Cerebellar (nontraumatic) and posterior fossa hemorrhage of newborn. This condition involves bleeding in the cerebellum and posterior fossa of the brain, not caused by trauma, specifically occurring in newborns.

This code should be used only for newborn records (up to 28 days after birth) and not on maternal records. It is important to differentiate it from hemorrhages due to birth trauma (P10.-) or other injury (S06.-), which have separate codes.

The medical necessity relates to the need to identify and manage the intracranial hemorrhage in the newborn. This involves determining the cause, assessing the severity, and implementing appropriate treatment strategies to minimize potential long-term neurological damage.

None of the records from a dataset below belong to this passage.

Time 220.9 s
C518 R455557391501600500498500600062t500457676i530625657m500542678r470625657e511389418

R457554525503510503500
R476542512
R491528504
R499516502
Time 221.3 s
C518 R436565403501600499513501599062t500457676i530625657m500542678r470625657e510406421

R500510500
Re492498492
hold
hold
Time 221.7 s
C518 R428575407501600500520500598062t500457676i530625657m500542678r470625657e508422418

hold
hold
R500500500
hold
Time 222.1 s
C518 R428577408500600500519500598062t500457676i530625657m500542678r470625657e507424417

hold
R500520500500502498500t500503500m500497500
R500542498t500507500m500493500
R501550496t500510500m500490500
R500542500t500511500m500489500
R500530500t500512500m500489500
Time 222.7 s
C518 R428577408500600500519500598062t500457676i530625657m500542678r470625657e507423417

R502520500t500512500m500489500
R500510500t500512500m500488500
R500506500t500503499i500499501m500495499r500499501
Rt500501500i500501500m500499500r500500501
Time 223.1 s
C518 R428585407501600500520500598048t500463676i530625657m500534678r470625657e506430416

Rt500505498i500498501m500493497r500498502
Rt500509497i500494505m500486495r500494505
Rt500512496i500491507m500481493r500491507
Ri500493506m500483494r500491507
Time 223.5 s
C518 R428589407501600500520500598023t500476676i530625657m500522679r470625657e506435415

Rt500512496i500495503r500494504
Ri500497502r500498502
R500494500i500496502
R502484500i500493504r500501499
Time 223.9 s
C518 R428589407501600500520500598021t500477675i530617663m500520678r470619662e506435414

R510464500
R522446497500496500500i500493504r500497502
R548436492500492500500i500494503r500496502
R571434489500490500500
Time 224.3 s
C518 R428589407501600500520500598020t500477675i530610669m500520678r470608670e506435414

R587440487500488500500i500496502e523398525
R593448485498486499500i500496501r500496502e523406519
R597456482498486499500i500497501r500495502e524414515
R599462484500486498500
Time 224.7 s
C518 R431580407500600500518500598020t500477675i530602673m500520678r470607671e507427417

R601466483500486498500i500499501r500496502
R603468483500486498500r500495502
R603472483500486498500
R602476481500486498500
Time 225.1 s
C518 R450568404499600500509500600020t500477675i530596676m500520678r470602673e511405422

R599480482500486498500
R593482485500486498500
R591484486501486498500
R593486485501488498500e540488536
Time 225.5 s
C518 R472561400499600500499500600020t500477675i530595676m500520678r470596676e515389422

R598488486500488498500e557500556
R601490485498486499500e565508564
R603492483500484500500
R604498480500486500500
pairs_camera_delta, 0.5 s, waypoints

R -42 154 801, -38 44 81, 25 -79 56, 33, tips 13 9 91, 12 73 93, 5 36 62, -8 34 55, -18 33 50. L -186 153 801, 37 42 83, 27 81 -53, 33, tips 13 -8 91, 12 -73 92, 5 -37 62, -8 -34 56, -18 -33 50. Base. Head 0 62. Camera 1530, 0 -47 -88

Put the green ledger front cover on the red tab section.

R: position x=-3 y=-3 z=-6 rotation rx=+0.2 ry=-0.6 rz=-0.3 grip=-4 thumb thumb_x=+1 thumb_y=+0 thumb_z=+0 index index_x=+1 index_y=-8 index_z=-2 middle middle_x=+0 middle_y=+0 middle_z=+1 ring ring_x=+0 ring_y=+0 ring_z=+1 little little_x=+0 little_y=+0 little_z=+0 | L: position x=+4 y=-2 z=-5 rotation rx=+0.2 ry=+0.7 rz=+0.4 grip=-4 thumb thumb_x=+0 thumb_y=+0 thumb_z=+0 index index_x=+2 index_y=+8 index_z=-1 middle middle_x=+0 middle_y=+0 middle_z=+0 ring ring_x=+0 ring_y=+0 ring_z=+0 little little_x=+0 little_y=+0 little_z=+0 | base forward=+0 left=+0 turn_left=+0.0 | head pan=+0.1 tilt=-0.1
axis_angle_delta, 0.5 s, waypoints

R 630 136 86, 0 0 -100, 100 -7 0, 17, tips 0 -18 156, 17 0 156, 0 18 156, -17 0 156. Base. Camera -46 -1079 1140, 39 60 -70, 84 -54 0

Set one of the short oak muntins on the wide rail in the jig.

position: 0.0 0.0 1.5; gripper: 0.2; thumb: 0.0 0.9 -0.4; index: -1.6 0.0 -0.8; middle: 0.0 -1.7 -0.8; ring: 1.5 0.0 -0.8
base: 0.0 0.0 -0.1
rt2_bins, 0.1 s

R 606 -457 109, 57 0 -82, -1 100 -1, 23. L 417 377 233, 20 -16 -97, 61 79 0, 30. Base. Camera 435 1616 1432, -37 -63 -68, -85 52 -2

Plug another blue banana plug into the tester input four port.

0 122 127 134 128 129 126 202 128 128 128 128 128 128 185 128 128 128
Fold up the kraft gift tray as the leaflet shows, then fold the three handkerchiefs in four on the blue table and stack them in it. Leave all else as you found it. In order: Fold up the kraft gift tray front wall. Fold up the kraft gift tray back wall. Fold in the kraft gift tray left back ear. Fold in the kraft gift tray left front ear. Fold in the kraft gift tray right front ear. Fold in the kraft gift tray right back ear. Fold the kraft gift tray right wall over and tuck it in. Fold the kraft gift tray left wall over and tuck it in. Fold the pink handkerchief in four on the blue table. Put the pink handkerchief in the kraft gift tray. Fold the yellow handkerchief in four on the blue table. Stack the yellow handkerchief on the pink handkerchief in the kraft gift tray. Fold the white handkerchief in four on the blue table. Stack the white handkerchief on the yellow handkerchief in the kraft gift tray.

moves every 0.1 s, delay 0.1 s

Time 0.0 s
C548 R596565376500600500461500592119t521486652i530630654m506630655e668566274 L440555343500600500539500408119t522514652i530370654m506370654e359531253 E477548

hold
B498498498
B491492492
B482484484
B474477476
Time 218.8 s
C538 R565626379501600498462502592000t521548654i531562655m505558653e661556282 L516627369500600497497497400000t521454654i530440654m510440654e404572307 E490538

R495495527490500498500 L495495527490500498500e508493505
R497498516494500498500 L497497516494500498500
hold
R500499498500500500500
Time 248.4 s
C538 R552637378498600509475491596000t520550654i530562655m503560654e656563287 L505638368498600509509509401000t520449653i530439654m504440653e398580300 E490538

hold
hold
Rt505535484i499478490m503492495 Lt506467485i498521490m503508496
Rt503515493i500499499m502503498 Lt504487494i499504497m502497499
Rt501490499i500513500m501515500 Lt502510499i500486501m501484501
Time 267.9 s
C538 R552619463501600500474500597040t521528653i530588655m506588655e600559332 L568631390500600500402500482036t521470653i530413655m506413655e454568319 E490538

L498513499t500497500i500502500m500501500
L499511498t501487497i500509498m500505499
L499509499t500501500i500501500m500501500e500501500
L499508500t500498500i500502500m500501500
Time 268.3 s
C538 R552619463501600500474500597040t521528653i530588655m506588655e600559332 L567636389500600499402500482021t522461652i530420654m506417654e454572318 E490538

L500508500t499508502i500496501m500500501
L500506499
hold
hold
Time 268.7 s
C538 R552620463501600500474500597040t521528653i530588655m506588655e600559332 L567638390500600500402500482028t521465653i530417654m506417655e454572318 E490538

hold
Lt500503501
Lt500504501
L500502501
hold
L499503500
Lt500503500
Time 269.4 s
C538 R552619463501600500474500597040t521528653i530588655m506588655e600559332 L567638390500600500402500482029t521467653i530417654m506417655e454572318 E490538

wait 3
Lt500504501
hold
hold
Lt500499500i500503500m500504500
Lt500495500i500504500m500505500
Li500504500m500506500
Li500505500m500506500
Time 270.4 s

The clinical responsibility for this code lies with the neonatologist, pediatrician, or other healthcare provider responsible for the newborn's care. Diagnosing P52.6 involves assessing symptoms, performing imaging studies (such as cranial ultrasound or MRI), and potentially consulting with specialists like neurologists.Treatment involves managing the bleeding and any related complications, such as increased intracranial pressure.

In simple words: A newborn baby has bleeding in the back part of their brain called the cerebellum and posterior fossa, not due to physical trauma.

Cerebellar (nontraumatic) and posterior fossa hemorrhage of newborn.This diagnosis represents bleeding within the cerebellum and/or the posterior fossa (the area at the base of the skull that contains the cerebellum and brainstem) in a newborn infant.The hemorrhage is specified as nontraumatic, meaning it's not caused by physical injury like birth trauma.

Example 1: A newborn infant exhibits signs of neurological distress, including lethargy, poor feeding, and irregular breathing. Imaging reveals a cerebellar hemorrhage, which is determined to be nontraumatic. The diagnosis is P52.6., A premature infant develops difficulty regulating their body temperature and heart rate.A cranial ultrasound shows a posterior fossa hemorrhage not associated with any known trauma. The infant is diagnosed with P52.6., During a routine newborn examination, a physician notices abnormal eye movements and muscle tone. Further investigation through a head MRI confirms a nontraumatic hemorrhage in the cerebellum, leading to a P52.6 diagnosis.

Documentation should include the evidence of hemorrhage (from imaging studies), details about the location (cerebellum, posterior fossa), confirmation that the bleed is nontraumatic, and the newborn's presenting symptoms.Any associated conditions or complications should also be documented.